The middle meatus is the middle-sized and located nasal opening, lying underneath the middle concha and above the inferior concha where the meatus extends along its length. On it is a curved fissure, the hiatus semilunaris, limited below by the edge of the uncinate process of the ethmoid and above by an elevation named the bulla ethmoidalis; the middle ethmoidal cells are contained within this bulla and open on or near to it.

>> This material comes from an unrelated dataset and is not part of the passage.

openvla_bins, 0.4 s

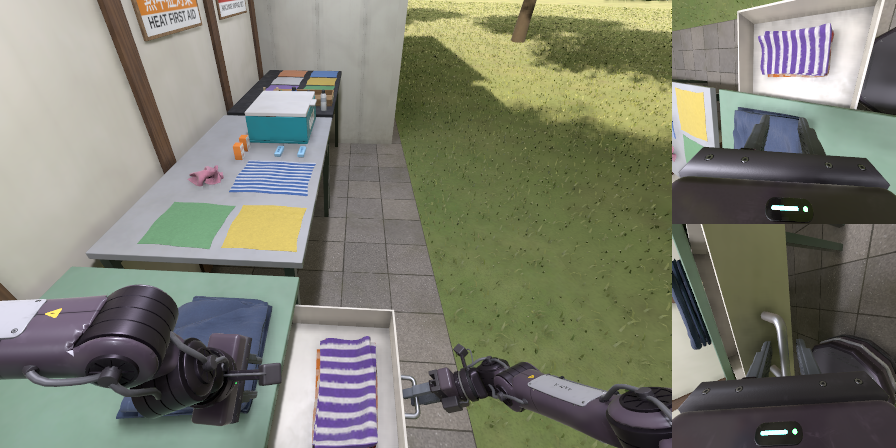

Through the hiatus semilunaris the meatus communicates with a curved passage termed the infundibulum, which communicates in front with the anterior ethmoidal cells and in rather more than fifty percent of skulls is continued upward as the frontonasal duct into the frontal air-sinus; when this continuity fails, the frontonasal duct opens directly into the anterior part of the meatus.

Below the bulla ethmoidalis and hidden by the uncinate process of the ethmoid is the opening of the maxillary sinus (ostium maxillare); an accessory opening is frequently present above the posterior part of the inferior nasal concha.

The inferior meatus is the largest of the three. It lies below the inferior concha and above the nasal cavity. It extends most of the length of the nasal cavity's lateral wall. It is broader in the front than at the back, and presents anteriorly the lower orifice of the nasolacrimal canal.